Ce sentiment se trouve souvent parmi des jeunes gens qui, à cause de la grande simplicité de leurs mœurs, et parce qu’ils manquent de ce que l’on appelle l’usage du monde, sont tournés en ridicule par la foule.

— Ah ! mon cher Anselme ! tu as compris, sous le sureau, mon chant, mon regard ! Tu aimes le serpent vert, et tu veux être à moi pour toujours. La belle fleur de lis s’élèvera florissante hors du pot d’or ; nous serons heureusement réunis, et nous irons dans l’Atlantide. Mais je ne peux pas te cacher que, dans un épouvantable combat avec les salamandres et les esprits de la terre, le dragon noir a quitté sa prison, et s’est envolé avec bruit dans les airs. Phosphorus l’a de nouveau remis dans les chaînes ; mais de quelques-unes de ses plumes noires qui, pendant le combat, sont tombées sur la terre, ont germé des esprits ennemis qui combattent partout les salamandres et les esprits de la terre. Cette femme, qui est si fort ton ennemie, mon cher Anselme, et qui, comme mon père le sait fort bien, convoite la possession du pot d’or, a dû la naissance à l’amour d’une de ces plumes des ailes du dragon pour une rave. Elle connaît son origine et son pouvoir, car dans les plaintes, dans les efforts convulsifs du dragon captif elle a deviné les secrets de plusieurs constellations et elle emploie tous les moyens pour entrer ici de l’extérieur, et mon père la combat avec des regards de salamandre. Elle rassemble et irrite tous les principes ennemis qui demeurent dans les plantes nuisibles et les animaux venimeux en mêlant aux constellations favorables quelque maléfice qui répand la terreur dans les sens des hommes et les jette sous le pouvoir de ces démons que le dragon a créés en succombant dans le combat. Prends garde à cette vieille, Anselme ! elle est ton ennemie, parce que ta nature innocente a déjà détruit plusieurs de ses charmes odieux ; reste fidèle, fidèle à moi, bientôt tu seras au but.
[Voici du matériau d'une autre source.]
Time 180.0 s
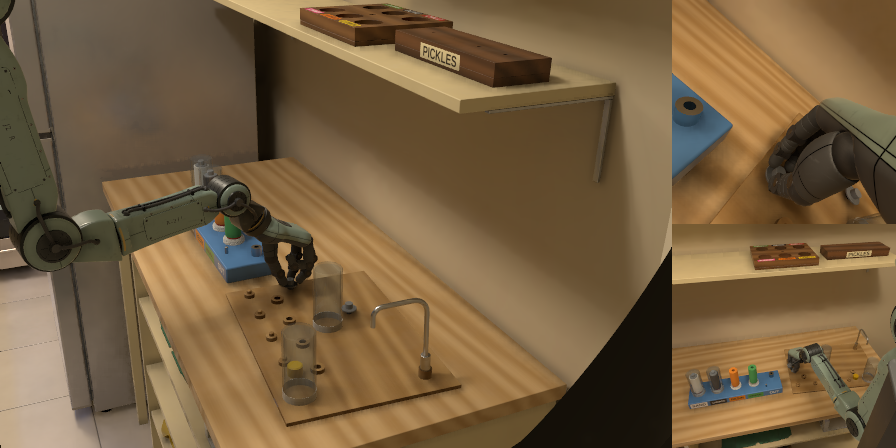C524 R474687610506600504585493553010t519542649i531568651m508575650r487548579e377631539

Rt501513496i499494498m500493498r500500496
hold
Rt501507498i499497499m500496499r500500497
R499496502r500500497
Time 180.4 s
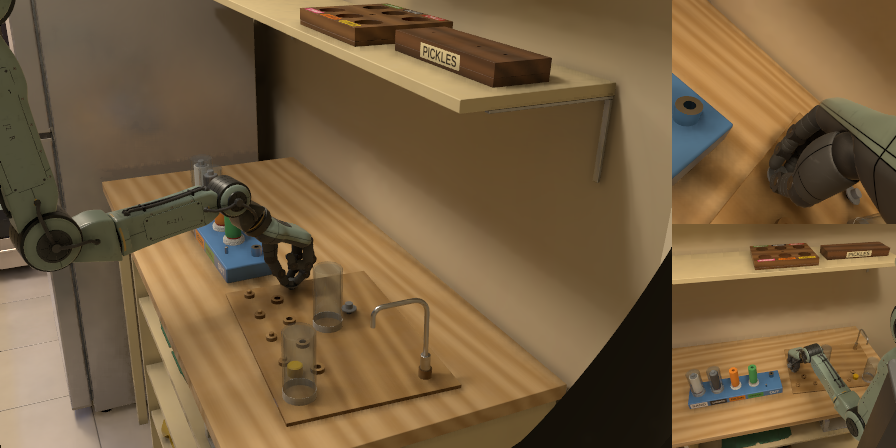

— Oh ! ma Serpentine ! s’écria l’étudiant Anselme, comment me séparer de toi, comment pourrais-je ne pas t’aimer toujours !

Un baiser brûla ses lèvres, il s’éveilla comme d’un rêve profond, Serpentine avait disparu, six heures sonnaient. Il se sentit attristé de n’avoir pas copié un seul mot. Il regarda la page plein d’appréhension sur ce que dirait l’archiviste. Ô surprise ! la copie du manuscrit mystérieux était terminée, et en regardant les caractères de plus près il crut avoir copié le récit de Serpentine sur son père le favori de Phosphorus le prince des esprits. Alors entra l’archiviste Lindhorst, dans sa redingote grise, le chapeau sur la tête, la canne à la main ; il regarda le parchemin couvert d’écriture par Anselme, prit une grande prise, et dit en riant :

— J’en étais sûr ! Bien ! voici le thaler, monsieur Anselme. Maintenant nous allons aller aux bains de Link, suivez-moi !

L’archiviste se mit à marcher rapidement dans le jardin, où il se faisait un tel bruit de chants, de sifflements de paroles, qu’Anselme en fut tout étourdi, et remercia le ciel quand ils se trouvèrent dans la rue.

À peine avaient-ils fait quelques pas qu’ils rencontrèrent le greffier Heerbrand, qui se joignit à eux de grand cœur. Devant la porte de la ville ils bourrèrent leurs pipes. Le greffier Heerbrand se plaignit de ne pas avoir de briquet sur lui ; alors l’archiviste Lindhorst lui dit de mauvaise humeur :

— Comment, du feu ! en voici et autant que vous en voudrez.

Et en disant cela il fit claquer ses doigts, d’où jaillirent de larges étincelles qui allumèrent la pipe aussitôt.

— Voyez-vous ce tour de chimie ? dit le greffier Heerbrand ; mais l’étudiant Anselme pensait au Salamandre avec un frisson intérieur.

Aux bains de Link, le greffier Heerbrand but tant de bière que lui, homme ordinairement très-paisible, se mit à chanter la chanson des étudiants d’une voix criarde de ténor. Il demandait à tout le monde avec violence :

— Êtes-vous mon ami, oui ou non ?

Et enfin il dut être plutôt apporté que conduit chez lui par Anselme, mais déjà l’archiviste s’était éloigné depuis longtemps.